Christ had given them His peace. Now they can give it to each other. Christ had forgiven sins. Now they can forgive sins. The world is new, Christianity has dawned upon it with that visit on the eve of Easter. St. Leo the Great, Pope during 440-461, articulates the joy that we feel when we pray the first glorious mystery of the Rosary, in this magnificent selection from sermon 71 made on Holy Saturday in preparation for Easter Sunday:

III. Christ's Manifestation After the Resurrection Showed that His Person Was Essentially the Same as Before.

And then there followed many proofs, whereon the authority of the Faith to be preached through the whole world might be based. And although the rolling away of the stone, the empty tomb, the arrangement of the linen cloths, and the angels who narrated the whole deed by themselves fully built up the truth of the LORDŐS Resurrection, yet did He often appear plainly to the eyes both of the women and of the Apostles not only talking with them, but also remaining and eating with them, and allowing Himself to be handled by the eager and curious hands of those whom doubt assailed.

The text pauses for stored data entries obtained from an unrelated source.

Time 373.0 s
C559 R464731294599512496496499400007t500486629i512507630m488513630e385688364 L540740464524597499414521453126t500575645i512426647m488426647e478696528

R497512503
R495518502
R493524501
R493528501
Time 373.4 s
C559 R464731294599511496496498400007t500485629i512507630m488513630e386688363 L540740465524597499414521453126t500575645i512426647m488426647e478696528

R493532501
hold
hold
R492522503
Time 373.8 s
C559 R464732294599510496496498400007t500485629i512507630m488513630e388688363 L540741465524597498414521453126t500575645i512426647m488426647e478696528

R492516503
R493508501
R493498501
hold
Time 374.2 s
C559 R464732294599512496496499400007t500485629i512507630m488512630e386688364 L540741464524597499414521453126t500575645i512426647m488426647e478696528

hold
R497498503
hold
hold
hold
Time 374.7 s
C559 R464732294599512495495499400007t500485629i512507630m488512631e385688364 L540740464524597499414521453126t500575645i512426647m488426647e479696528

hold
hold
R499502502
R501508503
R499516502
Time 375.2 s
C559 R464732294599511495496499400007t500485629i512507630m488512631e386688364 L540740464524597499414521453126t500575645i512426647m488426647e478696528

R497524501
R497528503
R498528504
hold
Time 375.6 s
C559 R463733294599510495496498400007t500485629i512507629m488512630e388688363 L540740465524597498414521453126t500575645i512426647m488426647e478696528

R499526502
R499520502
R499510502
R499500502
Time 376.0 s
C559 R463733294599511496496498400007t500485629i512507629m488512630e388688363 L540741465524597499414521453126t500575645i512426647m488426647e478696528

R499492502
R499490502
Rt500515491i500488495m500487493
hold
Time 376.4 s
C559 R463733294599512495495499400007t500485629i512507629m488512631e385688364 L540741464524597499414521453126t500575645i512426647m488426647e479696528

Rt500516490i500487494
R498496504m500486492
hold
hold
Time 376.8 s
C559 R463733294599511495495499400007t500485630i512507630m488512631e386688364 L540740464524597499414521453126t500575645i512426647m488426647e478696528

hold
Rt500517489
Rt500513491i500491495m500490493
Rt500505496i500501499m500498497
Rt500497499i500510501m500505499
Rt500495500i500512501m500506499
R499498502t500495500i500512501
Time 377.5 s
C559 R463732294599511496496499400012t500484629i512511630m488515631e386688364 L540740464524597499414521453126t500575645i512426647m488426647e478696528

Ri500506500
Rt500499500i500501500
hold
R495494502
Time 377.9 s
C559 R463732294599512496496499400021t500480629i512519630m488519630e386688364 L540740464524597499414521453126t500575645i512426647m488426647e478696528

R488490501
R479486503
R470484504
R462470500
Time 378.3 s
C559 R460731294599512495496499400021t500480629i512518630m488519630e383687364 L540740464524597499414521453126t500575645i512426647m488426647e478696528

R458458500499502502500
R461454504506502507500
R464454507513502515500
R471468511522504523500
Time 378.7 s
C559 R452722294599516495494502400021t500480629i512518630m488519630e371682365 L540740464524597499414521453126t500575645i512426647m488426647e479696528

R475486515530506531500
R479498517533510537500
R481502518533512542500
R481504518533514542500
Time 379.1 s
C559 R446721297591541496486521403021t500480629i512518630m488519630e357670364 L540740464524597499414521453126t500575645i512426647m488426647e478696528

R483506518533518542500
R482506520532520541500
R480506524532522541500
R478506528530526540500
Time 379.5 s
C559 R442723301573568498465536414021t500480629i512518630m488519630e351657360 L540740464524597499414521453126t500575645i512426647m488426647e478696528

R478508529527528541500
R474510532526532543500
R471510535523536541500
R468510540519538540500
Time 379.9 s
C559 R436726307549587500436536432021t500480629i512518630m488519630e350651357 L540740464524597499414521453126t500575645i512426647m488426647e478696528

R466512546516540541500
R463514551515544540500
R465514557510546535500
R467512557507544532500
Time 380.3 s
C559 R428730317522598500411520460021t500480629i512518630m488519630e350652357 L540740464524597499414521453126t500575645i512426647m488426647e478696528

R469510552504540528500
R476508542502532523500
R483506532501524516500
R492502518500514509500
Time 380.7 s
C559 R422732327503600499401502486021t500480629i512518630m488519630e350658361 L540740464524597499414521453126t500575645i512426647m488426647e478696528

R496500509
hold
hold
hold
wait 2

For to this end He entered when the doors were closed upon the disciples, and gave them the Holy Spirit by breathing on them, and after giving them the light of understanding opened the secrets of the Holy Scriptures, and again Himself showed them the wound in the side, the prints of the nails, and all the marks of His most recent Passion, whereby it might be acknowledged that in Him the properties of the Divine and Human Nature remained undivided, and we might in such sort know that the Word was not what the flesh is, as to confess GOD's only Son to be both Word and Flesh."